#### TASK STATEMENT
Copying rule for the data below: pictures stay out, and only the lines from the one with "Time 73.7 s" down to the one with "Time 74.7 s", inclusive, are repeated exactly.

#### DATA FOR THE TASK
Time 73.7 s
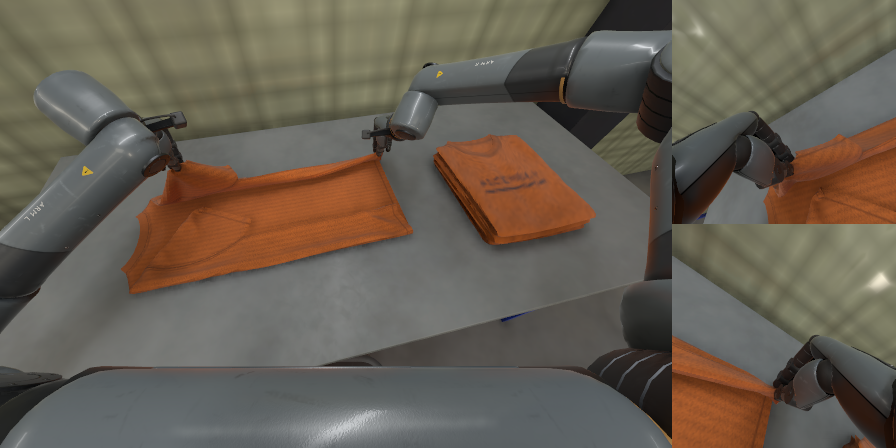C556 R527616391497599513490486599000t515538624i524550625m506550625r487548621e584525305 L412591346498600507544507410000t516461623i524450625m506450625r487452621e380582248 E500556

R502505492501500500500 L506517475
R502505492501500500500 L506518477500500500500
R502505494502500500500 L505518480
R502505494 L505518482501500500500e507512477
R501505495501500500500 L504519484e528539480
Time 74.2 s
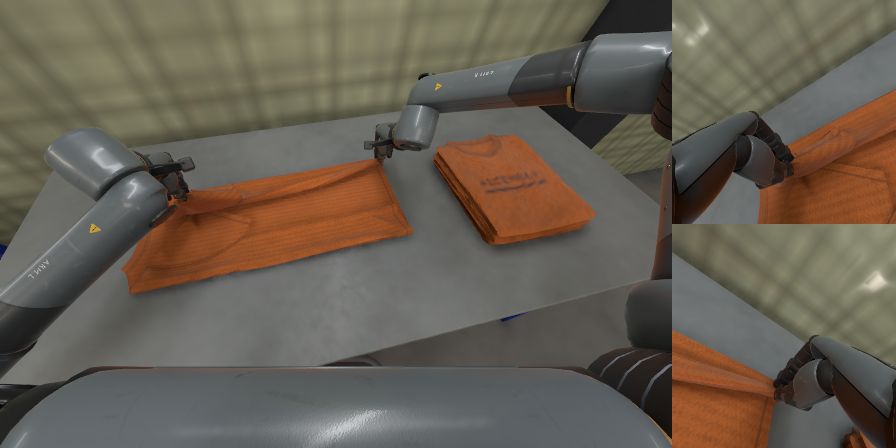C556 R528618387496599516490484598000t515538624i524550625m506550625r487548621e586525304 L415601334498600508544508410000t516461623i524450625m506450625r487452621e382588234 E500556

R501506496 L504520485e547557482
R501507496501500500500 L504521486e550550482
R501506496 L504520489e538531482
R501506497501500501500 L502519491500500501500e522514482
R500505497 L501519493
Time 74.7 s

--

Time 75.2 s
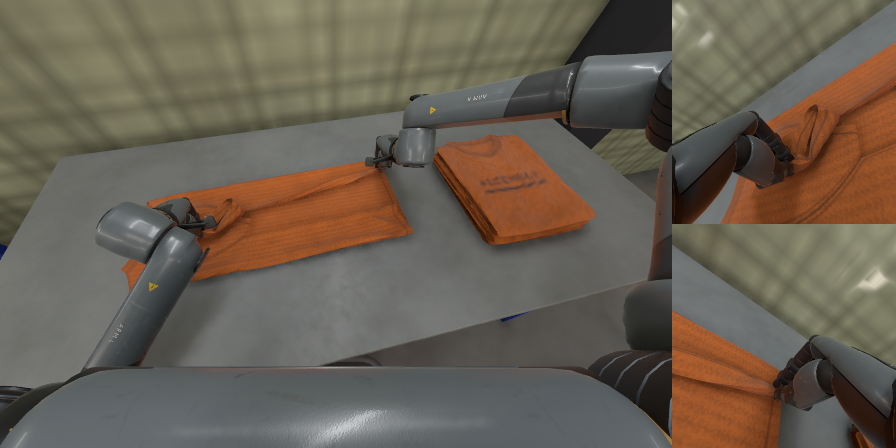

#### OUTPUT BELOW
Time 73.7 s
C556 R527616391497599513490486599000t515538624i524550625m506550625r487548621e584525305 L412591346498600507544507410000t516461623i524450625m506450625r487452621e380582248 E500556

R502505492501500500500 L506517475
R502505492501500500500 L506518477500500500500
R502505494502500500500 L505518480
R502505494 L505518482501500500500e507512477
R501505495501500500500 L504519484e528539480
Time 74.2 s
C556 R528618387496599516490484598000t515538624i524550625m506550625r487548621e586525304 L415601334498600508544508410000t516461623i524450625m506450625r487452621e382588234 E500556

R501506496 L504520485e547557482
R501507496501500500500 L504521486e550550482
R501506496 L504520489e538531482
R501506497501500501500 L502519491500500501500e522514482
R500505497 L501519493
Time 74.7 s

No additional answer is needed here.